When you have a Living Trust, you should also have a Durable Power of Attorney for Property Management, which will name someone to handle your assets and day-to-day financial affairs in case you are incapacitated. You should also have an Advance Health Care Directive (Living Will) and Durable Power of Attorney for Health Care, which allows someone you name to make health care decisions for you when you can’t, and, if necessary, to “Pull the plug”.
DO I NEED A SEPARATE TAX RETURN FOR THE LIVING TRUST?
No, you file your income tax returns just as you do now.
CAN I MOVE ASSETS IN AND OUT OF THE TRUST?
Yes, because it is revocable, and because you are the Trustee of your trust, you can sell or spend assets, change where your assets are, and add new assets to your trust, without consulting an attorney.
WILL A LIVING TRUST AVOID OR REDUCE INHERITANCE TAXES?
Inheritance taxes, which are technically called “Estate Taxes”, can be avoided or reduced by the use of an A-B TRUST. Under current law, an A-B TRUST can shelter 4 million dollars or more from estate taxes.

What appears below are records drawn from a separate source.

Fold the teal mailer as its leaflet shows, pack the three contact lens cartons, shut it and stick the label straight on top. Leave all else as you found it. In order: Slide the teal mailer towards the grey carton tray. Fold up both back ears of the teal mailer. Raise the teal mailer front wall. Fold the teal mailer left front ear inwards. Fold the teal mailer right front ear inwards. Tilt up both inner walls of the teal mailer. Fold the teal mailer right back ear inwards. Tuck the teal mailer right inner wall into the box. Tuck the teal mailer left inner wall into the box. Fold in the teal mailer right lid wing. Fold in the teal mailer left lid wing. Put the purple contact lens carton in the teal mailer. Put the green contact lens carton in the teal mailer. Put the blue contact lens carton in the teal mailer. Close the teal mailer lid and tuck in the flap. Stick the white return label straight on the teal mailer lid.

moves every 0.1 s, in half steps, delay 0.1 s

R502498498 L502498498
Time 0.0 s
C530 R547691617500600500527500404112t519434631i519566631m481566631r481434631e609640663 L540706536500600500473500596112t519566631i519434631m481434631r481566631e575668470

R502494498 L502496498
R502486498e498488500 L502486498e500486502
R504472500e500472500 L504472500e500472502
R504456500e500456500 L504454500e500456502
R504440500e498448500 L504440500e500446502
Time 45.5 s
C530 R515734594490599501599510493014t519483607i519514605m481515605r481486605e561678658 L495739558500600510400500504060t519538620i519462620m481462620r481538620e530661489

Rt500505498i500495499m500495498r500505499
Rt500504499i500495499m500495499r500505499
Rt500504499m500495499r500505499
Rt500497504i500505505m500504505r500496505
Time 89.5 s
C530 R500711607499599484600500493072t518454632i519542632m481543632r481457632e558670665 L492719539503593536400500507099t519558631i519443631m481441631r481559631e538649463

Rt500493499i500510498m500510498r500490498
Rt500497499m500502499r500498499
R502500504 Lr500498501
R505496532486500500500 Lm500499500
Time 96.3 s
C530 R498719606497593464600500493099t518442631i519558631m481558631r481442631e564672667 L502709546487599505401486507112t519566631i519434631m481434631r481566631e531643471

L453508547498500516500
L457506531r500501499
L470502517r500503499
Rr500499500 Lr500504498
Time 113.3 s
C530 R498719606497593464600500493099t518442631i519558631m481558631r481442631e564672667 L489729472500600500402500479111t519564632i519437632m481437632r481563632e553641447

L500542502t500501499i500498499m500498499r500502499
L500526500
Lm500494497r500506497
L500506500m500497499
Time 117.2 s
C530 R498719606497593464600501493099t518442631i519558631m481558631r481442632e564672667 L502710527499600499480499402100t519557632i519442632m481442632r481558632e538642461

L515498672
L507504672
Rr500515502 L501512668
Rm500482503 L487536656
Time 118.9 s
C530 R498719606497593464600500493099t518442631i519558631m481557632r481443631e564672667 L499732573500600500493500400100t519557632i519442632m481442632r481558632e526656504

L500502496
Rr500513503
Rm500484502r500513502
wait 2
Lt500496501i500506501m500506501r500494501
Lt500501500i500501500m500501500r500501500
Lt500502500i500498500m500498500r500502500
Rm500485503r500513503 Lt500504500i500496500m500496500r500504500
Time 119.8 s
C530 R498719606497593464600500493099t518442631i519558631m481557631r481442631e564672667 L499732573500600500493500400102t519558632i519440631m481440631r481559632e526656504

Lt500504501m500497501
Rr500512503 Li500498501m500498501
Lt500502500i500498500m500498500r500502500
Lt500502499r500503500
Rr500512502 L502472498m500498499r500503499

DO I STILL NEED A WILL IF I HAVE A LIVING TRUST?
Yes, you will need a Last Will and Testament, called a POUROVER WILL. It will do two things: 1) It will put assets which are not in the living trust at your death into your Living Trust when you die, and 2) If you have children under age 18, it names the Guardian for your children. The Guardian will raise the children, and act as their parent, if the children are under 18 when you pass away.